Geppetto, tout en affichant un air terriblement sévère, avait les yeux pleins de larmes et le cœur gros en voyant dans quel état pitoyable était son Pinocchio.
 
Il se tut, prit ses outils, deux bouts de bois sec et se mit farouchement au travail.

En moins d’une heure, les pieds étaient faits, et bien faits : deux petits pieds rapides et nerveux comme les aurait sculptés un artiste de génie.



Puis il dit à la marionnette :

–    Ferme les yeux et dors !

Pinocchio ferma les yeux et fit semblant de dormir. Et pendant qu’il faisait semblant de dormir, Geppetto ramollit de la colle dans une coquille d’œuf et ajusta tellement bien les deux pieds aux jambes de la marionnette que l’on ne remarquait rien à l’endroit où il les avait collés.

Dés que Pinocchio se rendit compte qu’il avait des pieds, il sauta de la table où il était étendu et, fou de joie, commença à faire mille entrechats et cabrioles.
 
–    Pour vous remercier de ce que vous avez fait pour moi – dit-il alors à son père – j’irai tout de suite à l’école.

–    Bravo, mon garçon !

–    Oui, mais pour y aller, j’ai besoin de vêtements.

Geppetto était pauvre et n’avait pas un centime en poche. Il lui confectionna donc un ensemble en papier à fleurs, des souliers en écorce d’arbre et un bonnet de mie de pain.

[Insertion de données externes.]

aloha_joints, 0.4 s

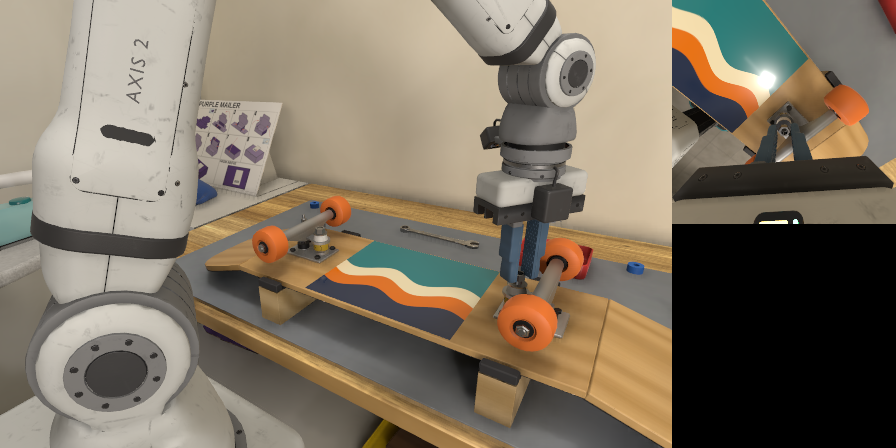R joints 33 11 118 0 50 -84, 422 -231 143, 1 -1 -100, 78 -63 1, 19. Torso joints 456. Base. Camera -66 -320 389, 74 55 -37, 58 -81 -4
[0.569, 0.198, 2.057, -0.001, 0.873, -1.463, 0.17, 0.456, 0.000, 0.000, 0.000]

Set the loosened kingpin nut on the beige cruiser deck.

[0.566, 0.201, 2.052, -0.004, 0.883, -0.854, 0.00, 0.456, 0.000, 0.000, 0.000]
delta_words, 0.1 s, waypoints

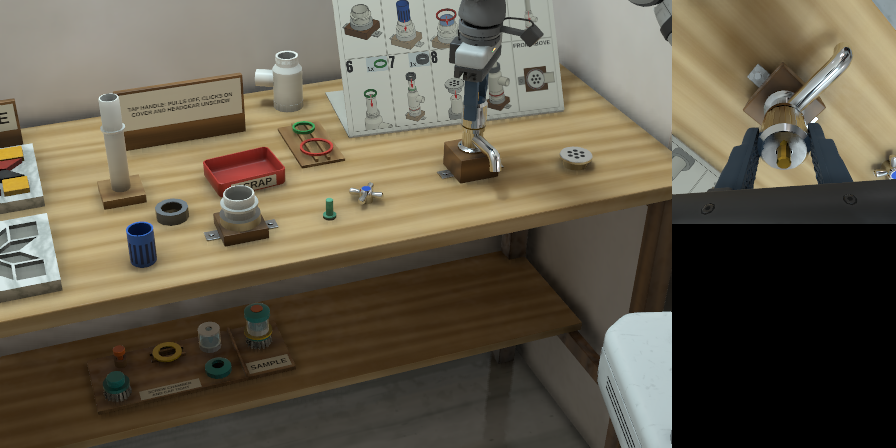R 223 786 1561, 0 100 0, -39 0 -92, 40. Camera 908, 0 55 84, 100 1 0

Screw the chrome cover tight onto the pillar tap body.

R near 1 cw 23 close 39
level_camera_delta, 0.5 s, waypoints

Pinocchio courut se mirer dans une bassine pleine d’eau et, très content de lui, revint en se pavanant :

–    J’ai l’air d’un vrai monsieur !

–    En effet – répliqua Geppetto. Pour être un monsieur, mieux vaut un vêtement propre qu’un vêtement luxueux. Tiens-le-toi pour dit.

–    A propos – fit remarquer la marionnette – il me manque tout de même quelque chose d’essentiel pour aller à l’école.

–    Quoi donc ?

–    Je n’ai pas d’abécédaire.

–    Tu as raison, mon garçon. Mais comment fait-on pour s’en procurer ?

–    Ben, c’est très facile. On va dans une librairie et on l’achète.

–    Et les sous ?

–    Moi, je n’en ai pas.
 
–    Et moi non plus.

Le visage du brave Geppetto s’assombrit. Et, bien que Pinocchio fut d’une nature insouciante et joyeuse, lui aussi devint triste. La misère, quand c’est de la vraie misère, tout le monde la voit, même les enfants.

–    Attends un peu ! – cria tout à coup Geppetto.

Il se leva, enfila son vieux manteau de futaine tout rapiécé et sortit de la maison en courant.

Il revint vite. Il tenait à la main un abécédaire pour son fiston. En revanche, il n’avait plus de manteau. Le pauvre homme était en bras de chemise et, dehors, il neigeait.

–    Et ton manteau, papa ?

–    Je l’ai vendu.

–    Mais pourquoi ?

–    Il me tenait trop chaud.

Pinocchio avait bon cœur. Comprenant à demi-mot, il sauta au cou de Geppetto et lui couvrit le visage de baisers.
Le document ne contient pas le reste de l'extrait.